1. Melbourne Geology of GOLD
5 day course on the geology of gold
This is to certify that Rob Chatterjee attended the Geology of GOLD course at the University of
Melbourne from 26-30 March 2007. He sat the final exam and was graded ‘First class Honour level’.
This course consisted of a two-day field trip to the central Victorian goldfields including Bendigo, and
three days of lectures. The lecture component consisted of:
- Why gold is a special metal: history, supply and demand
- Chemical and physical properties of gold
- Goldfields from around the world: gold-only and gold-plus deposits
- Forming a major goldfield: enrichment, segregation from base metals, timing
- Magmatic processes and gold
- Hydrothermal processes and gold
- Structural controls on goldfields
- Alteration around goldfields
- Fluid access and fluid-wallrock interaction
- Genesis of gold-only deposits
- Exploration design: footprint size and shape, depth extent, descriptive and genetic models.
- Geology of Victoria and its goldfields
- Geomorphology and placer gold formation
- Weathering and gold
- Archaean greenstone gold, dolerites as host rocks, Kalgoorlie
- Goldfields at high metamorphic grade, i.e.

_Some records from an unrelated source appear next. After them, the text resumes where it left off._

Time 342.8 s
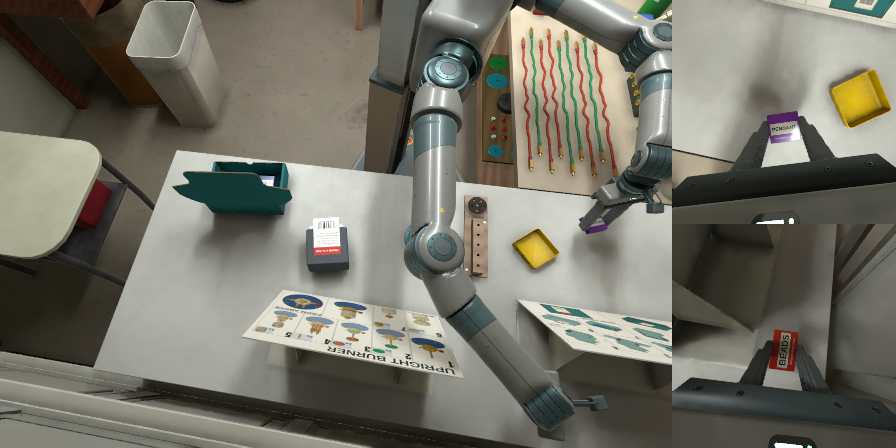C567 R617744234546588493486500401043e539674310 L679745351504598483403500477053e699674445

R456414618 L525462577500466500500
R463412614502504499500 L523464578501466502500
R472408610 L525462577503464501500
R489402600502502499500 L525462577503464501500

Big Bell / Hemlo types
- Carlin gold province; porphyry-hosted gold; Witwatersrand gold
- Epithermal gold deposits in volcanic environments
- Iron oxide copper gold uranium deposits
- Exploration for gold including geophysical and geochemical methods
- Lateral thinking, problem solving, approximating – all as relevant to the mineral industry.
Course lecturers: Jonathan Law, Martin Hughes, Roger Powell, Neil Phillips.
Mine visits: Victoria Hill (field mapping exercise at a historic mine site in Bendigo), Central Deborah
(underground tour in Bendigo goldfield), Fosterville (Biox processing plant, open pit and drill core).
Practical exercises: Rock type recognition including common igneous, sedimentary and metamorphic
rocks, gold-related alteration at low and high metamorphic grade, representative samples from most
major gold deposit types globally, samples from non-gold major ore deposits, sulphide minerals
associated with gold deposits, using mineral chemistry as a tool to link assemblages to bulk rock
composition, structural reading in the underground environment, and interpretation of a set of rock
samples from a central Victoria goldfield.